Why am I not surprised it’s a song about food?
Good point.
One quick clarification:
Any time a message on the Snopes.com forums begins with “Comment:” it means that the poster is putting up a comment that was submitted from an outside source rather than asking their own question.
Jenn was posting something that had probably been submitted to Snopes via email or webform.
Also, subscribe.
Also, that thread is less than 4 years old, not 14.
Movies sure have changed an hell of a lot over the years. I can’t imagine anything even vaguely like that appearing on the silver screen today.
b&
Then again, today’s sliver screen is that iPad on which this YouTube video plays!
If it did it would be CGI 🙁
Actually, what I find extraordinary is not so much the flexibility, but the balance and strength required from the one (at 2:05) who snakes down off that box to a surface two feet lower and then back up again. I would have said it was impossible in terms of simple mechanics to balance like that if I hadn’t seen it.

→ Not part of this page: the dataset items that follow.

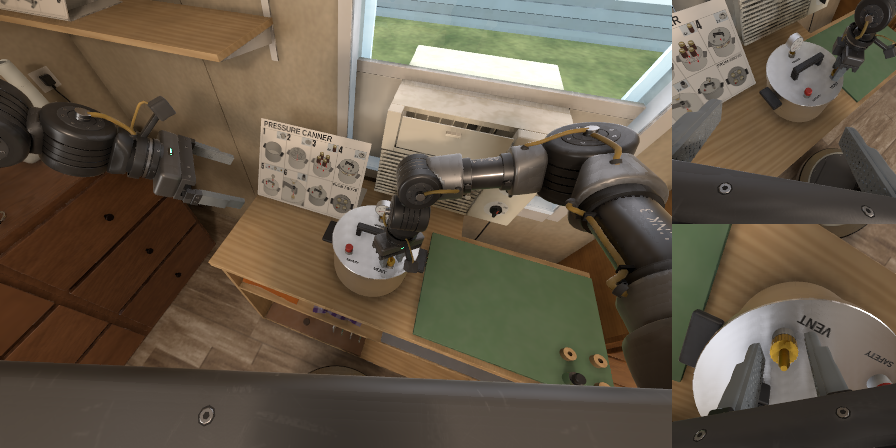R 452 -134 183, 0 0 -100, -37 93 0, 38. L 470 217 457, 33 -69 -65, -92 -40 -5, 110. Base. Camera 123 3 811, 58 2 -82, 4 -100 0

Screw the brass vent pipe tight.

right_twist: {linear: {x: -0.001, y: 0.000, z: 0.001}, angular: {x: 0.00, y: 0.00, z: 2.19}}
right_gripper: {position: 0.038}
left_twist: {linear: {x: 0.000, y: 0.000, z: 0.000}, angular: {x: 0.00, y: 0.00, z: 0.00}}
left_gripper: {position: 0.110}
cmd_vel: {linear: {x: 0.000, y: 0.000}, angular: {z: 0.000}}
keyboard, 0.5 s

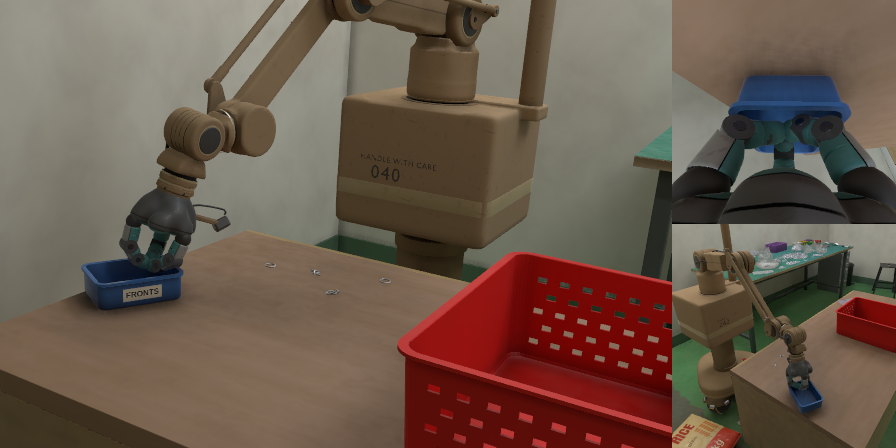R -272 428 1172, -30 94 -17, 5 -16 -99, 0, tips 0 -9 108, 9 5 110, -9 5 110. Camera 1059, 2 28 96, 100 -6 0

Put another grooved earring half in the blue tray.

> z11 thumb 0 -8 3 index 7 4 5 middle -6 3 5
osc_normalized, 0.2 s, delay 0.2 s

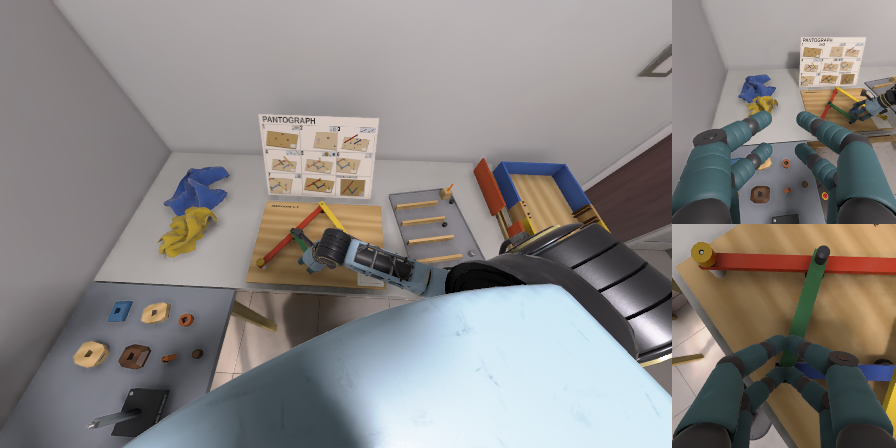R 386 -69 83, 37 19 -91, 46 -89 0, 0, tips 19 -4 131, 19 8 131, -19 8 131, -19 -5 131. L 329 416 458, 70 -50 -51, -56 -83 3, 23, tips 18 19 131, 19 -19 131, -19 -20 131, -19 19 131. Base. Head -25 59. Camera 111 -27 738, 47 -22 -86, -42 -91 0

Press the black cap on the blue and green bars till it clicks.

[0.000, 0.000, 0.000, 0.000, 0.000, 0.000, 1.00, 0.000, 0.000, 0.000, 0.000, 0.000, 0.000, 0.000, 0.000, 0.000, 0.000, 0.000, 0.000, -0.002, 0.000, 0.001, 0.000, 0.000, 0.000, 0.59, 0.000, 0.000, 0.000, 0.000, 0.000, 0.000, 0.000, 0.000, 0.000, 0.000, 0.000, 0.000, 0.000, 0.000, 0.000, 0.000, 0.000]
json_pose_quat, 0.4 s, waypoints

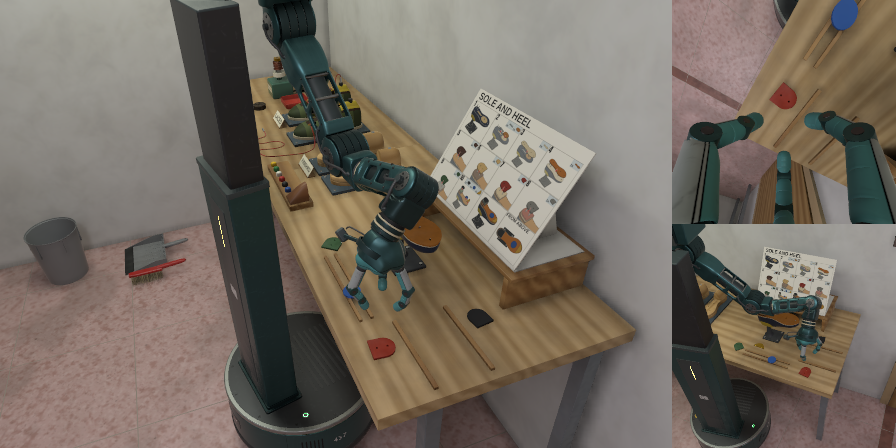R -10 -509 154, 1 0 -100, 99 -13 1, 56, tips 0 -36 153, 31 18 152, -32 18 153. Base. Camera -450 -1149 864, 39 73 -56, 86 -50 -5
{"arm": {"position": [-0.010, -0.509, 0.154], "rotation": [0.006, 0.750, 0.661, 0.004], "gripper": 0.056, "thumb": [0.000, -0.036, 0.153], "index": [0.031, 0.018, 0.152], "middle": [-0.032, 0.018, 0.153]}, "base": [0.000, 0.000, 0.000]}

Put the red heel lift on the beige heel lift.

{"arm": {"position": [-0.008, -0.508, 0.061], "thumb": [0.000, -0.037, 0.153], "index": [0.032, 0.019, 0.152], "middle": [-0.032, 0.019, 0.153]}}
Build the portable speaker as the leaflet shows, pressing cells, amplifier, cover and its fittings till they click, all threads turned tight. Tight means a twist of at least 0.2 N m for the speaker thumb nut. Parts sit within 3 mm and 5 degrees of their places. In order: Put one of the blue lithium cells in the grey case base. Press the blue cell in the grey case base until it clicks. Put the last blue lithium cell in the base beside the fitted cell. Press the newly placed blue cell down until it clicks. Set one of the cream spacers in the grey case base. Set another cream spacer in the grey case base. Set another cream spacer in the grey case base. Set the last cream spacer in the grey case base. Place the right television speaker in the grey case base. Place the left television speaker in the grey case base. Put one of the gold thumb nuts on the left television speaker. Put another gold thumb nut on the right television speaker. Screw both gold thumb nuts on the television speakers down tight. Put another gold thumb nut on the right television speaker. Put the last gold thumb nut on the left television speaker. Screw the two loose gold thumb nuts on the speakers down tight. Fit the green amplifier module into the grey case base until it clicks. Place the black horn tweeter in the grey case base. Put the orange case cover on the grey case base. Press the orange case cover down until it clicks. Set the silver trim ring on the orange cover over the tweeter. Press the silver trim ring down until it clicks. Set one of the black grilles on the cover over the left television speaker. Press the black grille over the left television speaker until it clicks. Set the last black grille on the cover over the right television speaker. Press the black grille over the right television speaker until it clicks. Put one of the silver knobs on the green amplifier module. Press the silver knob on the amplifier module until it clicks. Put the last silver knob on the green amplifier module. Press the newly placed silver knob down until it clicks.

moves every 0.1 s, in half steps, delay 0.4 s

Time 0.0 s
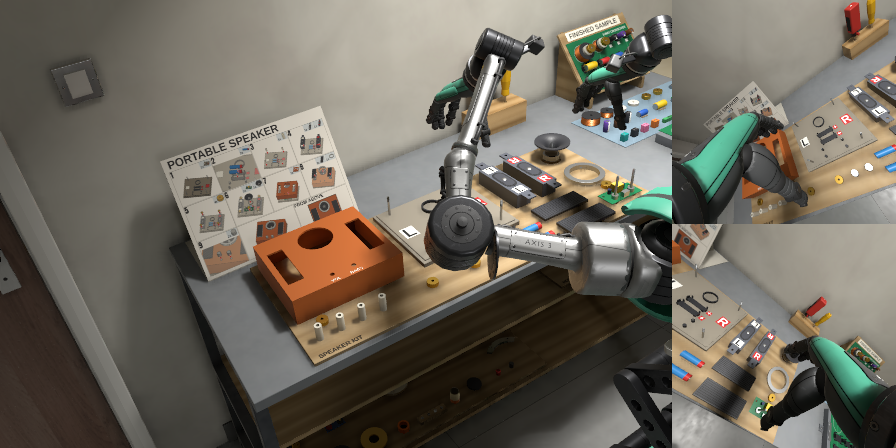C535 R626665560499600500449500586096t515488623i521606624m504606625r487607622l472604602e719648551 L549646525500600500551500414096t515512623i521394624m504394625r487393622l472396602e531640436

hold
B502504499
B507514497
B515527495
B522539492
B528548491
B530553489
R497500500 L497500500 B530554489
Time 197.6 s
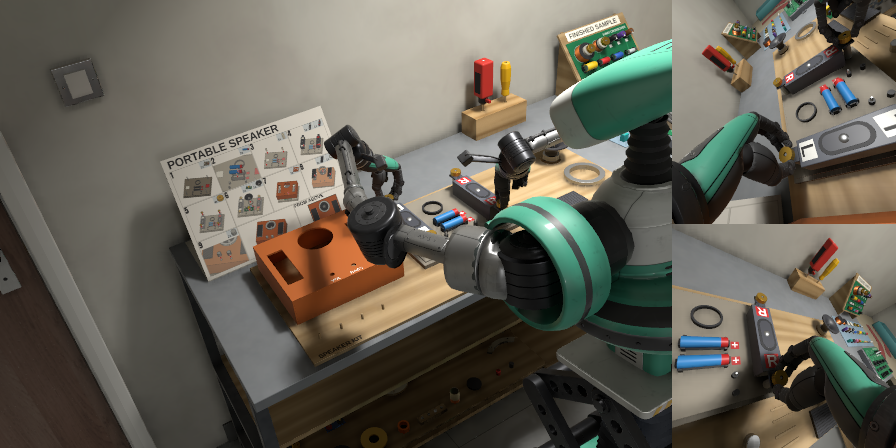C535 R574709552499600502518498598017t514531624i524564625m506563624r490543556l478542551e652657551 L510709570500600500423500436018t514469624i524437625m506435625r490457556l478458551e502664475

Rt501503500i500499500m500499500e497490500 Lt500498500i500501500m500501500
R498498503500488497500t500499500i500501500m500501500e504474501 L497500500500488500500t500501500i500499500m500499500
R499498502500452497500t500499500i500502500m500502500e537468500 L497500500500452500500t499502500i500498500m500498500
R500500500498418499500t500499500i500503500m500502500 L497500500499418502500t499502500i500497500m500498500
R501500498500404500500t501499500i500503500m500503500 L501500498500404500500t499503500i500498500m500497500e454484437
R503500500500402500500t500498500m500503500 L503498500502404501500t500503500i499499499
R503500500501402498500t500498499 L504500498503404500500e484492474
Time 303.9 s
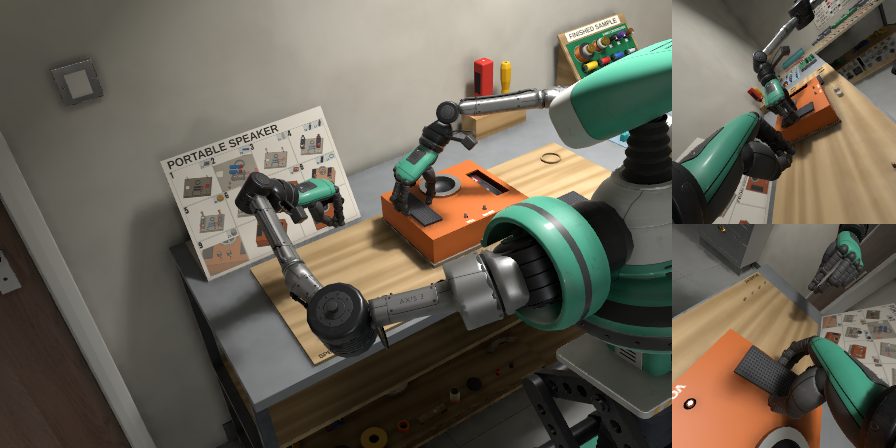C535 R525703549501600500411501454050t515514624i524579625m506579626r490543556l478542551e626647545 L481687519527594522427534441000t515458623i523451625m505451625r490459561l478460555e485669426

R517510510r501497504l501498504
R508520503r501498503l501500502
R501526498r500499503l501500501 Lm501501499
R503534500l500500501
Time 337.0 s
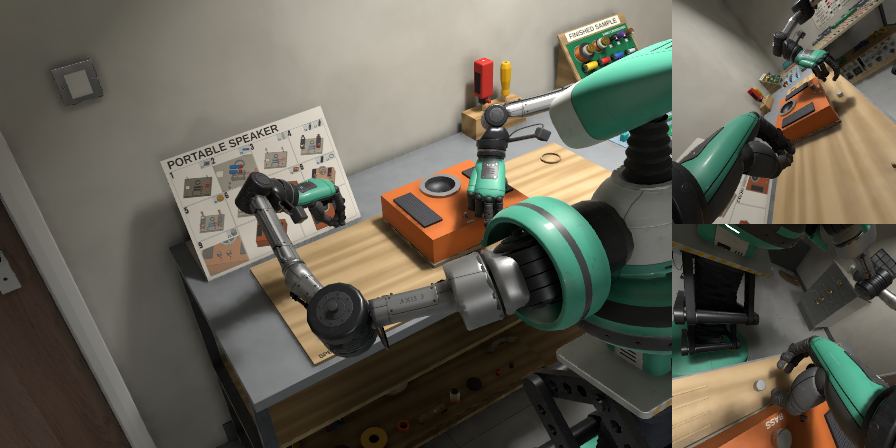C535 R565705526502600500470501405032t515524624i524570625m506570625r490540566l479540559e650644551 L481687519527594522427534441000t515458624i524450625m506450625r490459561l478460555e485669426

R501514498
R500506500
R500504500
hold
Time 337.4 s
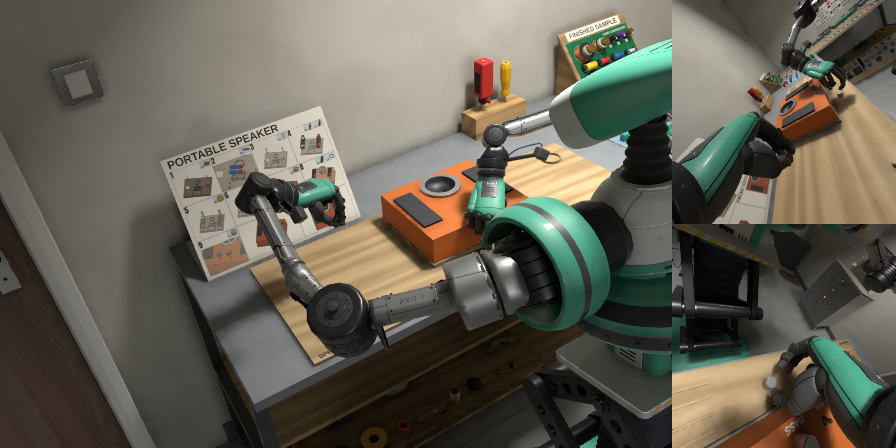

Yes that was my feeling too. Perhaps because I have the stretchy tendons myself, the flexibility is less amazing to me than the sheer strength needed to do these things.
They’re very bendy. I’ll go have a banana split now.
As to the debate about authenticity, Let us not forget that “The Wizard of Oz” was shot almost entirely in color and that came out in 1939. Also, the military news archives are full of hundreds of hours of color footage of the 2nd world war. The rest of the people in th thread have already made excellant comments about the abiity of these girls being very REAL.
Wow, they’re like real-life theologians!